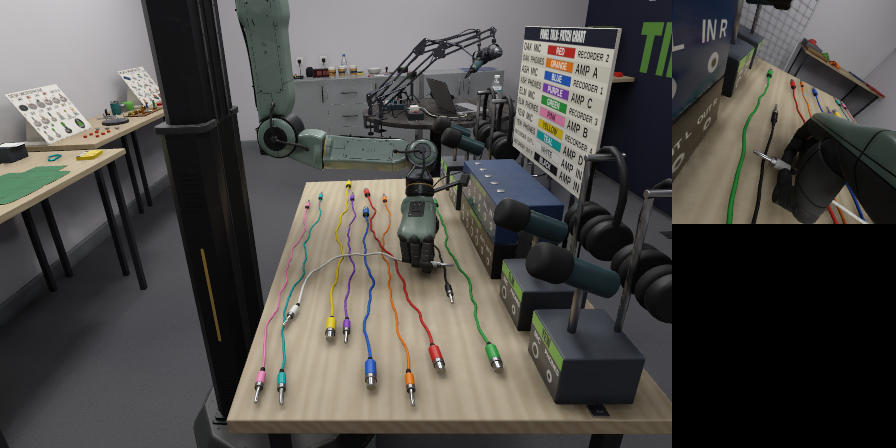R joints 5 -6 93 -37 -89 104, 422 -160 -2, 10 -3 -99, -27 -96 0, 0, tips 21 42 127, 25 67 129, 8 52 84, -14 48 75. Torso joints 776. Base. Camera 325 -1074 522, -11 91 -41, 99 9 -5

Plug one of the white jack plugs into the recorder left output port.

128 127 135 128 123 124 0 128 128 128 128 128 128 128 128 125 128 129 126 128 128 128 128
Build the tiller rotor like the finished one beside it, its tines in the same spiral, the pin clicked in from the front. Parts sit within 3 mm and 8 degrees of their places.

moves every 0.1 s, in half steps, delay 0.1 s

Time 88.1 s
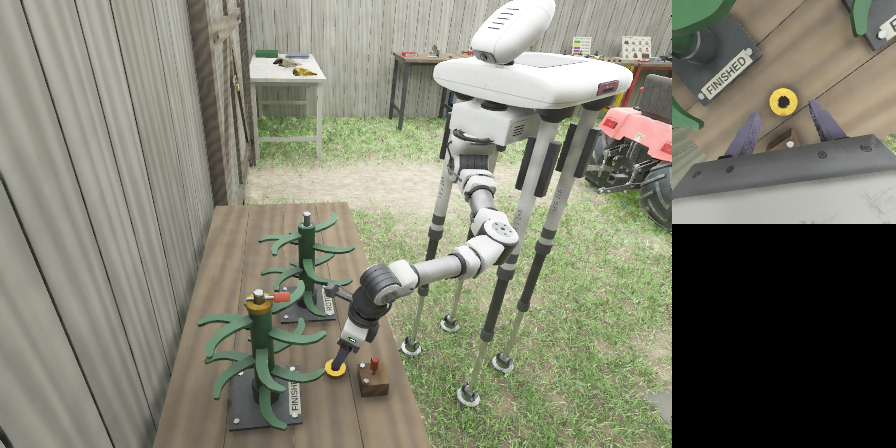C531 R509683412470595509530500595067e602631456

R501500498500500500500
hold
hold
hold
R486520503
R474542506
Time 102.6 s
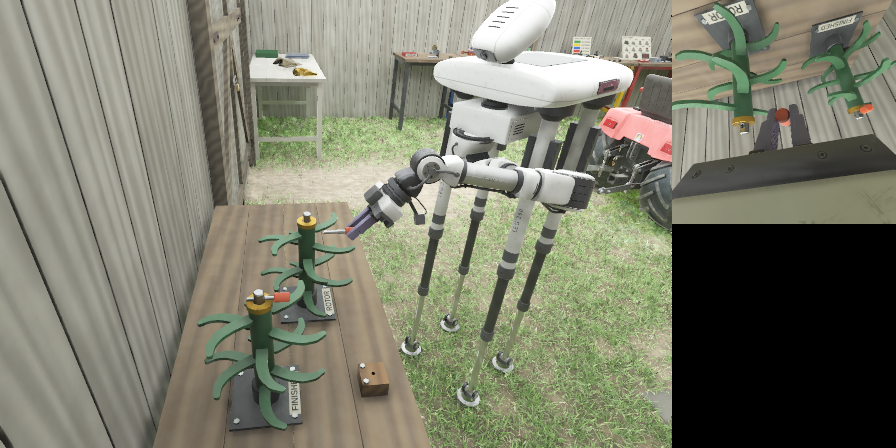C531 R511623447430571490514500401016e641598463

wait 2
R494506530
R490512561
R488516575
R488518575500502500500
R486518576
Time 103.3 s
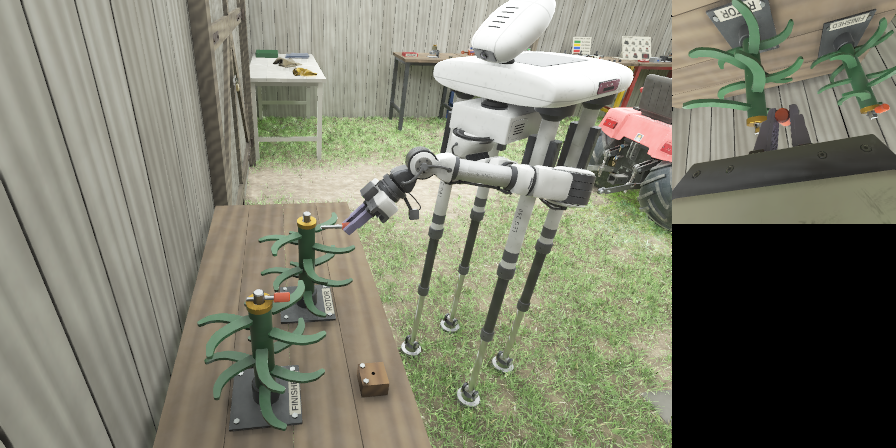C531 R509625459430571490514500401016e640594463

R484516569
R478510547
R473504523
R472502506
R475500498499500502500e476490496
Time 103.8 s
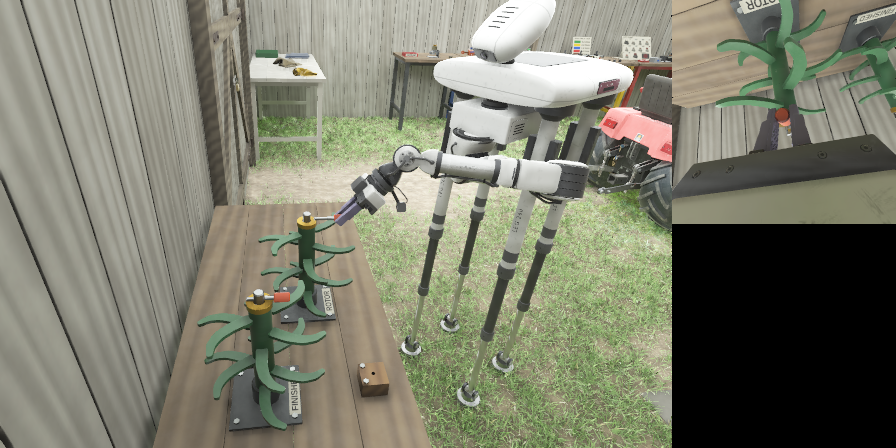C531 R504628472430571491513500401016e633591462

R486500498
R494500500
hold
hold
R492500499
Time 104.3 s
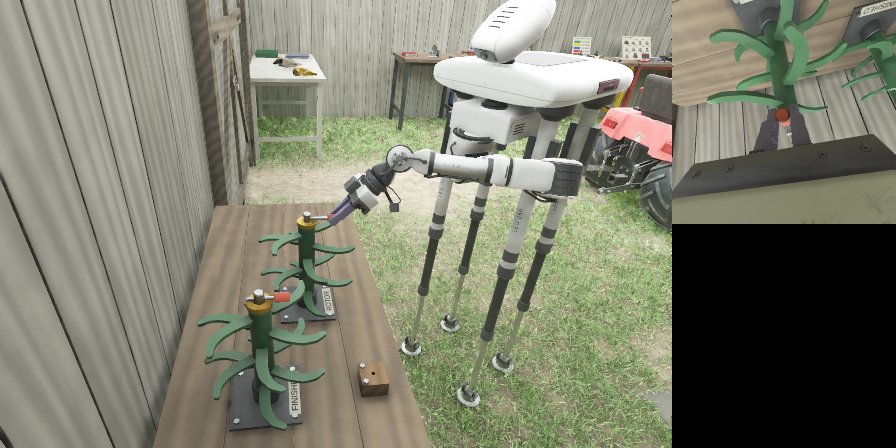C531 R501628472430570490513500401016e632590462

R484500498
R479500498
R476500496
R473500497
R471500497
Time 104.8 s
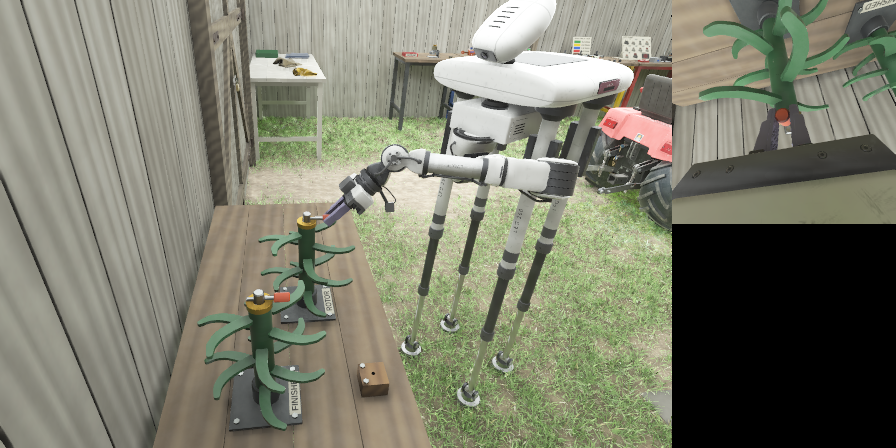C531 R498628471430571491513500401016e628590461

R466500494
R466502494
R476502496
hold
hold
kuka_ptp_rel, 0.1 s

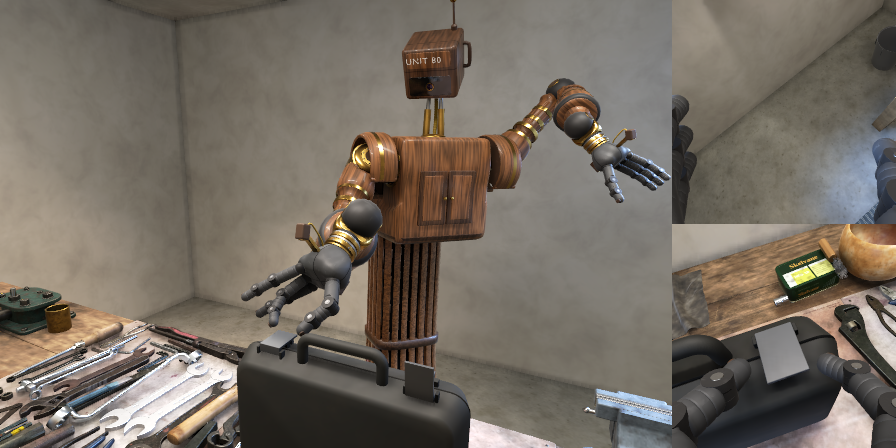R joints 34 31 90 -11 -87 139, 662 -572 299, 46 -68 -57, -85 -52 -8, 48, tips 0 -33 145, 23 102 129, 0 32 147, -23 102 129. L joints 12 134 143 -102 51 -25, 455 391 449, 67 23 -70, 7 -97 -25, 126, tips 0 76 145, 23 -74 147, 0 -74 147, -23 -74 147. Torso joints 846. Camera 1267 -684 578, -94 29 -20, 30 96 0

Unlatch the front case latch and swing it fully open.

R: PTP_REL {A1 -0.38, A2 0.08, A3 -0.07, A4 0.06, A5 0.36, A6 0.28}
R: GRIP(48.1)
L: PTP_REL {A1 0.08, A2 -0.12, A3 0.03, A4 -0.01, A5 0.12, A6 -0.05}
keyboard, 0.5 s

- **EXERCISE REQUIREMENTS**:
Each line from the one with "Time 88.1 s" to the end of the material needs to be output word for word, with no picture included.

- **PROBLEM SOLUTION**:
Time 88.1 s
C531 R509683412470595509530500595067e602631456

R501500498500500500500
hold
hold
hold
R486520503
R474542506
Time 102.6 s
C531 R511623447430571490514500401016e641598463

wait 2
R494506530
R490512561
R488516575
R488518575500502500500
R486518576
Time 103.3 s
C531 R509625459430571490514500401016e640594463

R484516569
R478510547
R473504523
R472502506
R475500498499500502500e476490496
Time 103.8 s
C531 R504628472430571491513500401016e633591462

R486500498
R494500500
hold
hold
R492500499
Time 104.3 s
C531 R501628472430570490513500401016e632590462

R484500498
R479500498
R476500496
R473500497
R471500497
Time 104.8 s
C531 R498628471430571491513500401016e628590461

R466500494
R466502494
R476502496
hold
hold
kuka_ptp_rel, 0.1 s

R joints 34 31 90 -11 -87 139, 662 -572 299, 46 -68 -57, -85 -52 -8, 48, tips 0 -33 145, 23 102 129, 0 32 147, -23 102 129. L joints 12 134 143 -102 51 -25, 455 391 449, 67 23 -70, 7 -97 -25, 126, tips 0 76 145, 23 -74 147, 0 -74 147, -23 -74 147. Torso joints 846. Camera 1267 -684 578, -94 29 -20, 30 96 0

Unlatch the front case latch and swing it fully open.

R: PTP_REL {A1 -0.38, A2 0.08, A3 -0.07, A4 0.06, A5 0.36, A6 0.28}
R: GRIP(48.1)
L: PTP_REL {A1 0.08, A2 -0.12, A3 0.03, A4 -0.01, A5 0.12, A6 -0.05}
keyboard, 0.5 s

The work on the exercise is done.